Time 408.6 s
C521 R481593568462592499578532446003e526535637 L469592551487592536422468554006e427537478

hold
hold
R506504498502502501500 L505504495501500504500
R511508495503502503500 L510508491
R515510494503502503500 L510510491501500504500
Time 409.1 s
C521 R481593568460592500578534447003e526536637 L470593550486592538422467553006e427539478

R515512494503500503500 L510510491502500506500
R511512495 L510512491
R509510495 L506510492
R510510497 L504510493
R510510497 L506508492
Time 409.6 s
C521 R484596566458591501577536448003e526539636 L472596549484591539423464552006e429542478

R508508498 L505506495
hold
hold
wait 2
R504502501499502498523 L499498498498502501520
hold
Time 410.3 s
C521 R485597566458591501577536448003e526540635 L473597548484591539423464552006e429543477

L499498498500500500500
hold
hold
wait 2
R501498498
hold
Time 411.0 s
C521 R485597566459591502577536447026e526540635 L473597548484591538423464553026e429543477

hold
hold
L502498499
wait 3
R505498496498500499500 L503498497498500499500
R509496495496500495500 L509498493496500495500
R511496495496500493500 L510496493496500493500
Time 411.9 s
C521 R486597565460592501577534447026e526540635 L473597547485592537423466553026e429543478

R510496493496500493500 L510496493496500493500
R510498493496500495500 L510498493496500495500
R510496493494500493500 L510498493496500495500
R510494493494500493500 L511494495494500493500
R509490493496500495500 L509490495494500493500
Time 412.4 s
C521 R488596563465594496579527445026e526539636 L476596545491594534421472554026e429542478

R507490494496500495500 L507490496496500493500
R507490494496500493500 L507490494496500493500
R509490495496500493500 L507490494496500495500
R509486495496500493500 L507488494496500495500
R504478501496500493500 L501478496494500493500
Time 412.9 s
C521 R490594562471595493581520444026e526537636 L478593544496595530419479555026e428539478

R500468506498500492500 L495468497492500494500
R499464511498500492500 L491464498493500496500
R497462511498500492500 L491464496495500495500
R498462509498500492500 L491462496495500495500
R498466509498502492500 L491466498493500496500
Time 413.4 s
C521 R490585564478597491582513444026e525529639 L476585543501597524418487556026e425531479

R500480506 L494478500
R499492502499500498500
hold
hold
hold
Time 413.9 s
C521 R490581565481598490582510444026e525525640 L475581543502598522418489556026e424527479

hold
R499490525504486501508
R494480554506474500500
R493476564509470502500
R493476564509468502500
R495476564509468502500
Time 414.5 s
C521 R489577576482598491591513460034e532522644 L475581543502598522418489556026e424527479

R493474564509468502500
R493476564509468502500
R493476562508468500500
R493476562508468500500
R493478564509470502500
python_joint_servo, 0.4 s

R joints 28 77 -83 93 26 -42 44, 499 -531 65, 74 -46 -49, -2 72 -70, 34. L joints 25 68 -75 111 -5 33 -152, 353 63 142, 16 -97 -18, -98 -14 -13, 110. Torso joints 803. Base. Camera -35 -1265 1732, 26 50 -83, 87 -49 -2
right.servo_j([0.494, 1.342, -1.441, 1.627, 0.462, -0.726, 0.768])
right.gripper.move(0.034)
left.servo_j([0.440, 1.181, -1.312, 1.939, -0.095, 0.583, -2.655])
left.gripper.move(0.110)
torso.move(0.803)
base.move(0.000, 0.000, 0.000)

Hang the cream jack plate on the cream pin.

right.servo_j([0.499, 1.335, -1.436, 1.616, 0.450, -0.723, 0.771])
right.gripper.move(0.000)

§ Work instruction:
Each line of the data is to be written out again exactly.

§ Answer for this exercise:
Time 408.6 s
C521 R481593568462592499578532446003e526535637 L469592551487592536422468554006e427537478

hold
hold
R506504498502502501500 L505504495501500504500
R511508495503502503500 L510508491
R515510494503502503500 L510510491501500504500
Time 409.1 s
C521 R481593568460592500578534447003e526536637 L470593550486592538422467553006e427539478

R515512494503500503500 L510510491502500506500
R511512495 L510512491
R509510495 L506510492
R510510497 L504510493
R510510497 L506508492
Time 409.6 s
C521 R484596566458591501577536448003e526539636 L472596549484591539423464552006e429542478

R508508498 L505506495
hold
hold
wait 2
R504502501499502498523 L499498498498502501520
hold
Time 410.3 s
C521 R485597566458591501577536448003e526540635 L473597548484591539423464552006e429543477

L499498498500500500500
hold
hold
wait 2
R501498498
hold
Time 411.0 s
C521 R485597566459591502577536447026e526540635 L473597548484591538423464553026e429543477

hold
hold
L502498499
wait 3
R505498496498500499500 L503498497498500499500
R509496495496500495500 L509498493496500495500
R511496495496500493500 L510496493496500493500
Time 411.9 s
C521 R486597565460592501577534447026e526540635 L473597547485592537423466553026e429543478

R510496493496500493500 L510496493496500493500
R510498493496500495500 L510498493496500495500
R510496493494500493500 L510498493496500495500
R510494493494500493500 L511494495494500493500
R509490493496500495500 L509490495494500493500
Time 412.4 s
C521 R488596563465594496579527445026e526539636 L476596545491594534421472554026e429542478

R507490494496500495500 L507490496496500493500
R507490494496500493500 L507490494496500493500
R509490495496500493500 L507490494496500495500
R509486495496500493500 L507488494496500495500
R504478501496500493500 L501478496494500493500
Time 412.9 s
C521 R490594562471595493581520444026e526537636 L478593544496595530419479555026e428539478

R500468506498500492500 L495468497492500494500
R499464511498500492500 L491464498493500496500
R497462511498500492500 L491464496495500495500
R498462509498500492500 L491462496495500495500
R498466509498502492500 L491466498493500496500
Time 413.4 s
C521 R490585564478597491582513444026e525529639 L476585543501597524418487556026e425531479

R500480506 L494478500
R499492502499500498500
hold
hold
hold
Time 413.9 s
C521 R490581565481598490582510444026e525525640 L475581543502598522418489556026e424527479

hold
R499490525504486501508
R494480554506474500500
R493476564509470502500
R493476564509468502500
R495476564509468502500
Time 414.5 s
C521 R489577576482598491591513460034e532522644 L475581543502598522418489556026e424527479

R493474564509468502500
R493476564509468502500
R493476562508468500500
R493476562508468500500
R493478564509470502500
python_joint_servo, 0.4 s

R joints 28 77 -83 93 26 -42 44, 499 -531 65, 74 -46 -49, -2 72 -70, 34. L joints 25 68 -75 111 -5 33 -152, 353 63 142, 16 -97 -18, -98 -14 -13, 110. Torso joints 803. Base. Camera -35 -1265 1732, 26 50 -83, 87 -49 -2
right.servo_j([0.494, 1.342, -1.441, 1.627, 0.462, -0.726, 0.768])
right.gripper.move(0.034)
left.servo_j([0.440, 1.181, -1.312, 1.939, -0.095, 0.583, -2.655])
left.gripper.move(0.110)
torso.move(0.803)
base.move(0.000, 0.000, 0.000)

Hang the cream jack plate on the cream pin.

right.servo_j([0.499, 1.335, -1.436, 1.616, 0.450, -0.723, 0.771])
right.gripper.move(0.000)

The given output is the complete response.